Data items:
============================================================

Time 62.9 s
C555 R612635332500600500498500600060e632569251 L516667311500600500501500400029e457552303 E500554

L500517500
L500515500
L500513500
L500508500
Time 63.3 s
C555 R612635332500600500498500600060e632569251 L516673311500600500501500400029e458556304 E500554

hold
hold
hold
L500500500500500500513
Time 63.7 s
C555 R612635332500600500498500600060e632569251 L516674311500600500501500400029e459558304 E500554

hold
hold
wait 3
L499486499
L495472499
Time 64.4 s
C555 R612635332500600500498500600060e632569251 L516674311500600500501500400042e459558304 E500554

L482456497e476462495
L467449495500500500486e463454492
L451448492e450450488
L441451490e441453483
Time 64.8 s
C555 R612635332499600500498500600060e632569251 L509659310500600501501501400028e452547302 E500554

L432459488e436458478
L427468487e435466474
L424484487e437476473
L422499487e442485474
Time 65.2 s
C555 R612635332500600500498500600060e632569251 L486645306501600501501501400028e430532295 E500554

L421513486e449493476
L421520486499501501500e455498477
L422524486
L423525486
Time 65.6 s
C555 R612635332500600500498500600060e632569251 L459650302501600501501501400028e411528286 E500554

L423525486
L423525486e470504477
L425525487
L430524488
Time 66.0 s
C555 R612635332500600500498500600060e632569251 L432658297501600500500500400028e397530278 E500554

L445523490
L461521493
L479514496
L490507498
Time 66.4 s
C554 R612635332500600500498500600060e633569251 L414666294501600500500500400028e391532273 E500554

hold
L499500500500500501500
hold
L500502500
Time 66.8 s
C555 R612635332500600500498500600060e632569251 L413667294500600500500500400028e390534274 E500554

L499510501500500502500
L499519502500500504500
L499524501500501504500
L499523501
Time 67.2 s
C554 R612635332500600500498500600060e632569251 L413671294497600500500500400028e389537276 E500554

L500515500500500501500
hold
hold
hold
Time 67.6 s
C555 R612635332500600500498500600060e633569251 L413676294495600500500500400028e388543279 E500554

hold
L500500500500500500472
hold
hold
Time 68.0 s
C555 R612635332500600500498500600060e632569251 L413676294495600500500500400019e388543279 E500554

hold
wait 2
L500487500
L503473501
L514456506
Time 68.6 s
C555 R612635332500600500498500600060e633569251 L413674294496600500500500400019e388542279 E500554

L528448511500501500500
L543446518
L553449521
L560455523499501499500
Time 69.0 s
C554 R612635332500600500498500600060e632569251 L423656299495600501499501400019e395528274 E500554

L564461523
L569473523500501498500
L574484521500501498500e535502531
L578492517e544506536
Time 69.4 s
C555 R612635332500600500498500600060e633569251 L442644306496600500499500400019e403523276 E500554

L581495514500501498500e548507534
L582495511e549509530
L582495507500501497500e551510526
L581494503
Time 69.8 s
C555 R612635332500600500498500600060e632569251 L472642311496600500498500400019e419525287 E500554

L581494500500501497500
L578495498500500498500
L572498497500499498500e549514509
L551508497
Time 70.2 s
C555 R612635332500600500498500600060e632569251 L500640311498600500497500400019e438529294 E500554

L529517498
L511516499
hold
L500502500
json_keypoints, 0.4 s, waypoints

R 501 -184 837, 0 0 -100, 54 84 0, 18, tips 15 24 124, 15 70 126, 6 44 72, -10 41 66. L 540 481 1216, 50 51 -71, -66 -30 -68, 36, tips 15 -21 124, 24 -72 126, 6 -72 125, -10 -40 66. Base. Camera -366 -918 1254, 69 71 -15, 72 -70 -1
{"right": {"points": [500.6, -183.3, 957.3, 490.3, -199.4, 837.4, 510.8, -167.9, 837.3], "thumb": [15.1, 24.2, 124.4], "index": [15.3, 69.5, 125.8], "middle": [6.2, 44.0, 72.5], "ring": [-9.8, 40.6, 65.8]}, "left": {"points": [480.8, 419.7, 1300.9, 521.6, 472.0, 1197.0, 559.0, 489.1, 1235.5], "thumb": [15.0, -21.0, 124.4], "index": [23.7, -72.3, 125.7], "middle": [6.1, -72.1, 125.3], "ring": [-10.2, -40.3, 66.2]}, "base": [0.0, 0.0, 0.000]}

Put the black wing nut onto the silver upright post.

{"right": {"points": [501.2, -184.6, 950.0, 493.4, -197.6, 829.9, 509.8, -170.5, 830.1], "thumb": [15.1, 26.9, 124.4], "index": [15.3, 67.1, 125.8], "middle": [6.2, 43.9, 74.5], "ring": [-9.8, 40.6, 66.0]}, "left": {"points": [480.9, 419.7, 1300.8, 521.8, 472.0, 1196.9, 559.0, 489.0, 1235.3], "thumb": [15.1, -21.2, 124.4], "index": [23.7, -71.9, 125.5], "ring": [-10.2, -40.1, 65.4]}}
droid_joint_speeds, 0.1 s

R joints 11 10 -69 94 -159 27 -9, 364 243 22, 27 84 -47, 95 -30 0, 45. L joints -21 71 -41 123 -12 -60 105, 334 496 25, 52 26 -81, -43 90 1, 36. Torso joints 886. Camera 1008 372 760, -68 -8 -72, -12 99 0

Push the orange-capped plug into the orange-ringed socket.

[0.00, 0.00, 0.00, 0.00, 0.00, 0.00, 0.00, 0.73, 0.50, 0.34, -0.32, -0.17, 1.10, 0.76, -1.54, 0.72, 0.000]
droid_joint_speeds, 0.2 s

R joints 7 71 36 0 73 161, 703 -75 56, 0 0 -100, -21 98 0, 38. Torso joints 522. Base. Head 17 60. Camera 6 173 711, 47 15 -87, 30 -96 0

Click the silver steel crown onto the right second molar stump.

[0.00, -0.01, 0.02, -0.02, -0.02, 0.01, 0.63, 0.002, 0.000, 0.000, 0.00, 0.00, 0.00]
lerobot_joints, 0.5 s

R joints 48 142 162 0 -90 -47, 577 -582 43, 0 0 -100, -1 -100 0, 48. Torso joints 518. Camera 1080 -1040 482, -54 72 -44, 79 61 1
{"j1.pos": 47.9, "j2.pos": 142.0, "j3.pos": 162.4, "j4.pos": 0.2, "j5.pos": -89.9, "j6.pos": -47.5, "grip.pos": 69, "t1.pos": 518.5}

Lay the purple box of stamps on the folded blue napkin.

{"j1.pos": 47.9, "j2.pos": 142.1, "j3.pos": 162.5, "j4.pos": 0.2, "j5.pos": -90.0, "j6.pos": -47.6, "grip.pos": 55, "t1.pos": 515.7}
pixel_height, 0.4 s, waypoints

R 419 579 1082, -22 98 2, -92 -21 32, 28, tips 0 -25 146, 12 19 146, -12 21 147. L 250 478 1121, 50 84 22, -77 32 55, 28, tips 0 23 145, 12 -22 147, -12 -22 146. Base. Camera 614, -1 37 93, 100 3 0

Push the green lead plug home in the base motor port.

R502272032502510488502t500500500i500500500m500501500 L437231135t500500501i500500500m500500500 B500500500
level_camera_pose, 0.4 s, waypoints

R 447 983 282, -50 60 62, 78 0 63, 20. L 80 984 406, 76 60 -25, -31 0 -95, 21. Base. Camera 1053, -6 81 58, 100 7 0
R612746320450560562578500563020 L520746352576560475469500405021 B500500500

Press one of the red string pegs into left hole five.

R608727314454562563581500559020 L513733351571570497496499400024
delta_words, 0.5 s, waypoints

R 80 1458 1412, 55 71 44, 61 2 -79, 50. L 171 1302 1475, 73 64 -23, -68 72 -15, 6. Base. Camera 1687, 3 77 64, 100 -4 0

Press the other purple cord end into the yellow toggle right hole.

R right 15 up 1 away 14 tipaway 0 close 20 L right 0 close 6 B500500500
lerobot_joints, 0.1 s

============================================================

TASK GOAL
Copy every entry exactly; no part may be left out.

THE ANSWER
Time 62.9 s
C555 R612635332500600500498500600060e632569251 L516667311500600500501500400029e457552303 E500554

L500517500
L500515500
L500513500
L500508500
Time 63.3 s
C555 R612635332500600500498500600060e632569251 L516673311500600500501500400029e458556304 E500554

hold
hold
hold
L500500500500500500513
Time 63.7 s
C555 R612635332500600500498500600060e632569251 L516674311500600500501500400029e459558304 E500554

hold
hold
wait 3
L499486499
L495472499
Time 64.4 s
C555 R612635332500600500498500600060e632569251 L516674311500600500501500400042e459558304 E500554

L482456497e476462495
L467449495500500500486e463454492
L451448492e450450488
L441451490e441453483
Time 64.8 s
C555 R612635332499600500498500600060e632569251 L509659310500600501501501400028e452547302 E500554

L432459488e436458478
L427468487e435466474
L424484487e437476473
L422499487e442485474
Time 65.2 s
C555 R612635332500600500498500600060e632569251 L486645306501600501501501400028e430532295 E500554

L421513486e449493476
L421520486499501501500e455498477
L422524486
L423525486
Time 65.6 s
C555 R612635332500600500498500600060e632569251 L459650302501600501501501400028e411528286 E500554

L423525486
L423525486e470504477
L425525487
L430524488
Time 66.0 s
C555 R612635332500600500498500600060e632569251 L432658297501600500500500400028e397530278 E500554

L445523490
L461521493
L479514496
L490507498
Time 66.4 s
C554 R612635332500600500498500600060e633569251 L414666294501600500500500400028e391532273 E500554

hold
L499500500500500501500
hold
L500502500
Time 66.8 s
C555 R612635332500600500498500600060e632569251 L413667294500600500500500400028e390534274 E500554

L499510501500500502500
L499519502500500504500
L499524501500501504500
L499523501
Time 67.2 s
C554 R612635332500600500498500600060e632569251 L413671294497600500500500400028e389537276 E500554

L500515500500500501500
hold
hold
hold
Time 67.6 s
C555 R612635332500600500498500600060e633569251 L413676294495600500500500400028e388543279 E500554

hold
L500500500500500500472
hold
hold
Time 68.0 s
C555 R612635332500600500498500600060e632569251 L413676294495600500500500400019e388543279 E500554

hold
wait 2
L500487500
L503473501
L514456506
Time 68.6 s
C555 R612635332500600500498500600060e633569251 L413674294496600500500500400019e388542279 E500554

L528448511500501500500
L543446518
L553449521
L560455523499501499500
Time 69.0 s
C554 R612635332500600500498500600060e632569251 L423656299495600501499501400019e395528274 E500554

L564461523
L569473523500501498500
L574484521500501498500e535502531
L578492517e544506536
Time 69.4 s
C555 R612635332500600500498500600060e633569251 L442644306496600500499500400019e403523276 E500554

L581495514500501498500e548507534
L582495511e549509530
L582495507500501497500e551510526
L581494503
Time 69.8 s
C555 R612635332500600500498500600060e632569251 L472642311496600500498500400019e419525287 E500554

L581494500500501497500
L578495498500500498500
L572498497500499498500e549514509
L551508497
Time 70.2 s
C555 R612635332500600500498500600060e632569251 L500640311498600500497500400019e438529294 E500554

L529517498
L511516499
hold
L500502500
json_keypoints, 0.4 s, waypoints

R 501 -184 837, 0 0 -100, 54 84 0, 18, tips 15 24 124, 15 70 126, 6 44 72, -10 41 66. L 540 481 1216, 50 51 -71, -66 -30 -68, 36, tips 15 -21 124, 24 -72 126, 6 -72 125, -10 -40 66. Base. Camera -366 -918 1254, 69 71 -15, 72 -70 -1
{"right": {"points": [500.6, -183.3, 957.3, 490.3, -199.4, 837.4, 510.8, -167.9, 837.3], "thumb": [15.1, 24.2, 124.4], "index": [15.3, 69.5, 125.8], "middle": [6.2, 44.0, 72.5], "ring": [-9.8, 40.6, 65.8]}, "left": {"points": [480.8, 419.7, 1300.9, 521.6, 472.0, 1197.0, 559.0, 489.1, 1235.5], "thumb": [15.0, -21.0, 124.4], "index": [23.7, -72.3, 125.7], "middle": [6.1, -72.1, 125.3], "ring": [-10.2, -40.3, 66.2]}, "base": [0.0, 0.0, 0.000]}

Put the black wing nut onto the silver upright post.

{"right": {"points": [501.2, -184.6, 950.0, 493.4, -197.6, 829.9, 509.8, -170.5, 830.1], "thumb": [15.1, 26.9, 124.4], "index": [15.3, 67.1, 125.8], "middle": [6.2, 43.9, 74.5], "ring": [-9.8, 40.6, 66.0]}, "left": {"points": [480.9, 419.7, 1300.8, 521.8, 472.0, 1196.9, 559.0, 489.0, 1235.3], "thumb": [15.1, -21.2, 124.4], "index": [23.7, -71.9, 125.5], "ring": [-10.2, -40.1, 65.4]}}
droid_joint_speeds, 0.1 s

R joints 11 10 -69 94 -159 27 -9, 364 243 22, 27 84 -47, 95 -30 0, 45. L joints -21 71 -41 123 -12 -60 105, 334 496 25, 52 26 -81, -43 90 1, 36. Torso joints 886. Camera 1008 372 760, -68 -8 -72, -12 99 0

Push the orange-capped plug into the orange-ringed socket.

[0.00, 0.00, 0.00, 0.00, 0.00, 0.00, 0.00, 0.73, 0.50, 0.34, -0.32, -0.17, 1.10, 0.76, -1.54, 0.72, 0.000]
droid_joint_speeds, 0.2 s

R joints 7 71 36 0 73 161, 703 -75 56, 0 0 -100, -21 98 0, 38. Torso joints 522. Base. Head 17 60. Camera 6 173 711, 47 15 -87, 30 -96 0

Click the silver steel crown onto the right second molar stump.

[0.00, -0.01, 0.02, -0.02, -0.02, 0.01, 0.63, 0.002, 0.000, 0.000, 0.00, 0.00, 0.00]
lerobot_joints, 0.5 s

R joints 48 142 162 0 -90 -47, 577 -582 43, 0 0 -100, -1 -100 0, 48. Torso joints 518. Camera 1080 -1040 482, -54 72 -44, 79 61 1
{"j1.pos": 47.9, "j2.pos": 142.0, "j3.pos": 162.4, "j4.pos": 0.2, "j5.pos": -89.9, "j6.pos": -47.5, "grip.pos": 69, "t1.pos": 518.5}

Lay the purple box of stamps on the folded blue napkin.

{"j1.pos": 47.9, "j2.pos": 142.1, "j3.pos": 162.5, "j4.pos": 0.2, "j5.pos": -90.0, "j6.pos": -47.6, "grip.pos": 55, "t1.pos": 515.7}
pixel_height, 0.4 s, waypoints

R 419 579 1082, -22 98 2, -92 -21 32, 28, tips 0 -25 146, 12 19 146, -12 21 147. L 250 478 1121, 50 84 22, -77 32 55, 28, tips 0 23 145, 12 -22 147, -12 -22 146. Base. Camera 614, -1 37 93, 100 3 0

Push the green lead plug home in the base motor port.

R502272032502510488502t500500500i500500500m500501500 L437231135t500500501i500500500m500500500 B500500500
level_camera_pose, 0.4 s, waypoints

R 447 983 282, -50 60 62, 78 0 63, 20. L 80 984 406, 76 60 -25, -31 0 -95, 21. Base. Camera 1053, -6 81 58, 100 7 0
R612746320450560562578500563020 L520746352576560475469500405021 B500500500

Press one of the red string pegs into left hole five.

R608727314454562563581500559020 L513733351571570497496499400024
delta_words, 0.5 s, waypoints

R 80 1458 1412, 55 71 44, 61 2 -79, 50. L 171 1302 1475, 73 64 -23, -68 72 -15, 6. Base. Camera 1687, 3 77 64, 100 -4 0

Press the other purple cord end into the yellow toggle right hole.

R right 15 up 1 away 14 tipaway 0 close 20 L right 0 close 6 B500500500
lerobot_joints, 0.1 s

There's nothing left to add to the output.